“GREVE NÃO É CONTRA LULA, MAS CONTRA INTRANSIGÊNCIA DA GESTÃO DA PETROBRÁS”, AFIRMOU DIRETOR DA FUP
afinsophia 16/12/2025 0
POR DIREITOS
Paralisação é contra o Acordo Coletivo de Trabalho apresentado pela Petrobras e exige equacionamento para aposentados
- SÃO PAULO (SP)
- IGOR CARVALHO E JOSÉ BERNARDES E TABITHA RAMALHO
“Essa não é uma greve contra o governo e o presidente Lula (PT)”, afirma Tezeu Bezerra, diretor da Federação Única dos Petroleiros (FUP) ao Conexão BdF, da Rádio Brasil de Fato.

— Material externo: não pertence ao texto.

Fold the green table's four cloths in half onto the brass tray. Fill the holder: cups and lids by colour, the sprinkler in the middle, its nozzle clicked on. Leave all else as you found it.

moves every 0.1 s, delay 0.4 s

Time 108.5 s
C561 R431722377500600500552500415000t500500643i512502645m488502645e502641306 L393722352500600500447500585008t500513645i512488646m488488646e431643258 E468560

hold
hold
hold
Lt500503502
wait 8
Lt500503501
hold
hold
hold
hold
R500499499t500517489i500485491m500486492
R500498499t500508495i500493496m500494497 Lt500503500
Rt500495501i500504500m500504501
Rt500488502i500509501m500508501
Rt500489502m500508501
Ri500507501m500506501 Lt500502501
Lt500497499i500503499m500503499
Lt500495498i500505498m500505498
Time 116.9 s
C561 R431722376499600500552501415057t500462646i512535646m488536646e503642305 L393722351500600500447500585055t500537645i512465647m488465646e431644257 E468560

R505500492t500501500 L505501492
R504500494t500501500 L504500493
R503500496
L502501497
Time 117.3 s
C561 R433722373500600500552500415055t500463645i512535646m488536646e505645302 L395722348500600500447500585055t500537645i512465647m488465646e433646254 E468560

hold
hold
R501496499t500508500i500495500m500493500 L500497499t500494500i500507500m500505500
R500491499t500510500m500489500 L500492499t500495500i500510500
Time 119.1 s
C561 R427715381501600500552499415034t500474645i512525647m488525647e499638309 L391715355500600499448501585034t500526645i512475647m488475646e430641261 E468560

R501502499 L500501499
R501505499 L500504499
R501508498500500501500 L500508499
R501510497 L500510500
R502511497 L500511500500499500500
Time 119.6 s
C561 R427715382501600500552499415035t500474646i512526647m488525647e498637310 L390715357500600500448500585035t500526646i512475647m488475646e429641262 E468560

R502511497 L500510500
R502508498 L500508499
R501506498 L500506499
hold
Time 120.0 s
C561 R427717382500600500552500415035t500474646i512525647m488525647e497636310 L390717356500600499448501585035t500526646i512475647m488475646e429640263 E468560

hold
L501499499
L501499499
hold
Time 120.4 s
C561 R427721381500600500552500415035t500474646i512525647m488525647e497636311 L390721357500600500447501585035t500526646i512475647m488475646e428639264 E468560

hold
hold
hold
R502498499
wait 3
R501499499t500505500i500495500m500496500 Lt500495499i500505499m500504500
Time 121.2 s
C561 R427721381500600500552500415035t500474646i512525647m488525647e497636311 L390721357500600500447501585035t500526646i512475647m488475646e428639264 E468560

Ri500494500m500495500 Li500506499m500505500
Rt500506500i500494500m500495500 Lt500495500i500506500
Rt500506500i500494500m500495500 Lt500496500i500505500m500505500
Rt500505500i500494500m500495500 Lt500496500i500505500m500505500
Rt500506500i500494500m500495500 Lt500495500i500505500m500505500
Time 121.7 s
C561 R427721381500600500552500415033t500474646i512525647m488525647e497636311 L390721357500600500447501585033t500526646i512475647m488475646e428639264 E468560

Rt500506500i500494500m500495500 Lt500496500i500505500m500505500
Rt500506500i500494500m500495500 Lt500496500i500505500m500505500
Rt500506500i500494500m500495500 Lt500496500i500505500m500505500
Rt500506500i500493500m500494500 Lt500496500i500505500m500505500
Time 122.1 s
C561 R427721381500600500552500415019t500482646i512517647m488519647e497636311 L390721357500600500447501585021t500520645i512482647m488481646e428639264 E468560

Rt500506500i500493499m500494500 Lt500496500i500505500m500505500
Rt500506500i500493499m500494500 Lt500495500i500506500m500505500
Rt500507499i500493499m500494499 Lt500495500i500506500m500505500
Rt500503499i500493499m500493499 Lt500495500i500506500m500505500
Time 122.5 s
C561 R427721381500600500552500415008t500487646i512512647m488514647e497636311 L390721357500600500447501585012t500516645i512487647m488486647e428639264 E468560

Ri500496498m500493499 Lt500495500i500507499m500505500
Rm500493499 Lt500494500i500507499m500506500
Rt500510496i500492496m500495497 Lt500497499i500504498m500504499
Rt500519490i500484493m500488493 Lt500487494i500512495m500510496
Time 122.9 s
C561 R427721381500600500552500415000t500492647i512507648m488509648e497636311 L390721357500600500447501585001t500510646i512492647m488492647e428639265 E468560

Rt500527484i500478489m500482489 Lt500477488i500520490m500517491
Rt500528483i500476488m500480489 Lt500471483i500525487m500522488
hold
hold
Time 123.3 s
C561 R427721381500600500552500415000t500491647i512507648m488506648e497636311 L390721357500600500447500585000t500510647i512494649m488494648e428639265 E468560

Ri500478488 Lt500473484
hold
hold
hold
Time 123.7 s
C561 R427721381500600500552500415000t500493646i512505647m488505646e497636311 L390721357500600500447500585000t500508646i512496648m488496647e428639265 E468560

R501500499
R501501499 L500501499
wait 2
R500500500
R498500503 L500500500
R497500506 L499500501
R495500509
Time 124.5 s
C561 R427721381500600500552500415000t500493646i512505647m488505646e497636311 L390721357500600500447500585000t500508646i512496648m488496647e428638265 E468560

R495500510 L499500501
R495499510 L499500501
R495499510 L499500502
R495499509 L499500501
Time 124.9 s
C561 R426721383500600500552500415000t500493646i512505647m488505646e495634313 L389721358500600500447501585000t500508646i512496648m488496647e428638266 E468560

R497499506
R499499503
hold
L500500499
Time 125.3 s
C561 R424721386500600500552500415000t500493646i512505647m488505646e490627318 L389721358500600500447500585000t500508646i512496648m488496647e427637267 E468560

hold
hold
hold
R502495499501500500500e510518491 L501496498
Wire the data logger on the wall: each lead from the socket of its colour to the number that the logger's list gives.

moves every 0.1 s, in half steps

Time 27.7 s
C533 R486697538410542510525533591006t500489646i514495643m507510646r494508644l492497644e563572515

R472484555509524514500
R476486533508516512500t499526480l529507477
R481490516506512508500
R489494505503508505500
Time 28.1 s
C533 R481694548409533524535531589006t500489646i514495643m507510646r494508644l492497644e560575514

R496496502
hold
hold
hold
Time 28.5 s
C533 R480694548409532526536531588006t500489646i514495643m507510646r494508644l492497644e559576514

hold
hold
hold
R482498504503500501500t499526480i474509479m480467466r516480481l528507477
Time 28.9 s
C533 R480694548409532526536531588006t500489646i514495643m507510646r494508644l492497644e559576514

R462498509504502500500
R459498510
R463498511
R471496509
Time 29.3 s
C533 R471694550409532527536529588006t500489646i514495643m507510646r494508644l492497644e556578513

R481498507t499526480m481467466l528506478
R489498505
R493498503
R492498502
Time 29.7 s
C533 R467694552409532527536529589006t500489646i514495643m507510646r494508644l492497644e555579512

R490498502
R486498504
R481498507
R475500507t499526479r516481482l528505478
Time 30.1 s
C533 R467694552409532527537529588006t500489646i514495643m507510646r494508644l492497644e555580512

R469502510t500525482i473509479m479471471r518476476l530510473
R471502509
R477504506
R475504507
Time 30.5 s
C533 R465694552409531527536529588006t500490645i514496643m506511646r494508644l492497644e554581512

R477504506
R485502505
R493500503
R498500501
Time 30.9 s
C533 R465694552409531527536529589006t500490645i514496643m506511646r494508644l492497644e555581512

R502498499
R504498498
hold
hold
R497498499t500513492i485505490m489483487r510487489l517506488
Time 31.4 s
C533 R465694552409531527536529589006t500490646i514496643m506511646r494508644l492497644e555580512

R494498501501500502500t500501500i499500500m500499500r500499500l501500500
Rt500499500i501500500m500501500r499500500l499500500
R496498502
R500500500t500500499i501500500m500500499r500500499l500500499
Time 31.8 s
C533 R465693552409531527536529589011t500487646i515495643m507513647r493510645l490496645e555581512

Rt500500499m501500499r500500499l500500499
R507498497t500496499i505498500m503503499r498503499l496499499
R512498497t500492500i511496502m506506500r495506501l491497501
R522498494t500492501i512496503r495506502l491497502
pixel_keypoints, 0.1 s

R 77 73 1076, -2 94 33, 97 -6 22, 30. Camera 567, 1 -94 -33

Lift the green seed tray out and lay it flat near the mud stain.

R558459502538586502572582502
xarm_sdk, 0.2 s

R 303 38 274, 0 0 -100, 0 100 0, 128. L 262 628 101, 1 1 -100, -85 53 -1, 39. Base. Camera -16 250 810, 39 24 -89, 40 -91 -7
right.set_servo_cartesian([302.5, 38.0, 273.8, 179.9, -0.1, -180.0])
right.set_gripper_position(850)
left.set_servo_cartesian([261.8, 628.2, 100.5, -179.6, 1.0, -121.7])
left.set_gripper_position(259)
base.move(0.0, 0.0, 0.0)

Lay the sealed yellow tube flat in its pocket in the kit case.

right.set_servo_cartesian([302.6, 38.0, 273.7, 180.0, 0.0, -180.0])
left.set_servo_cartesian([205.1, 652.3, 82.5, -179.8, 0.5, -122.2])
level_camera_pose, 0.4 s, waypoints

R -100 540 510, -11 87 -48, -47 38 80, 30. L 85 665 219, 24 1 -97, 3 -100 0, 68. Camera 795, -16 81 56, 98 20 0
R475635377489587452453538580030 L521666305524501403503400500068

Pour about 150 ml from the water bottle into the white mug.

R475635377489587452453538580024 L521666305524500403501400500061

Nesta segunda-feira (15), os petroleiros aderiram à greve nacional que teve início à meia noite, com grande adesão nas bases operacionais da Petrobras em diversas regiões do país.
Os trabalhadores de plataformas e refinarias suspenderam atividades em protesto contra a proposta de Acordo Coletivo de Trabalho (ACT) 2025–2026 apresentada pela empresa, considerada rebaixada pela categoria.
“É uma greve contra alguns intransigentes que estão na gestão, junto com a presidente Magda Chambriard da Petrobras, onde desde o começo deste ano temos passado por uma série de ataques contra os trabalhadores. Estamos a mais de dois anos negociando o equacionamento para nossos aposentados e pensionistas e temos tido dificuldades no acordo coletivo com a empresa”, destacou.
Além da paralisação, o primeiro dia foi marcado por denúncias de repressão policial no Rio de Janeiro (RJ). Durante mobilização na porta da Refinaria Duque de Caxias (Reduc), dois dirigentes do Sindicato dos Petroleiros (Sindipetro) de Caxias foram detidos após ação da Polícia Militar. Segundo a FUP, os sindicalistas foram agredidos e algemados enquanto realizavam atividades de convencimento junto aos trabalhadores. Ainda de acordo com a FUP, eles foram liberados por volta das 10h.
Bezerra declarou que apesar do trauma sofrido pelos trabalhadores com a ação violenta de uma “polícia fascista”, os dirigentes estão bem. “O trabalhador está exercendo seu direito de fazer greve, seguindo todos os trâmites, avisando a Justiça e a Petrobras, apenas lutando pelo seu direito. Deixamos toda a solidariedade”, afirmou.
De acordo com o diretor da FUP, nesta terça-feira (16), haverá um grande ato na porta da Reduc para “demonstrar a indignação com o ocorrido”.
Sobre a proposta de transição energética justa, Tezeu Bezerra esclareceu que a Petrobras não possui um projeto e essa é uma das brigas dos petroleiros. “Precisamos debater essas pautas para realizar uma transição justa,dialogando com a sociedade, governo, trabalhador e as empresas”, declarou.
“A Petrobras está muito tímida, e a proposta atual se resume praticamente às energias eólicas e as placas solares, que geram poucos empregos”, acrescentou. O diretor da FUP também explicou que a energia solar pode causar problemas, por gerar muita energia de dia e de noite não, pode causar uma pane no sistema elétrico.
Além da greve, aposentados e pensionistas seguem em vigília em frente ao edifício-sede da Petrobras, o Edisen, no Rio de Janeiro. O ato já dura cinco dias e cobra o fim dos planos de equacionamento da Petros, que têm provocado perdas financeiras graves para esse segmento da categoria.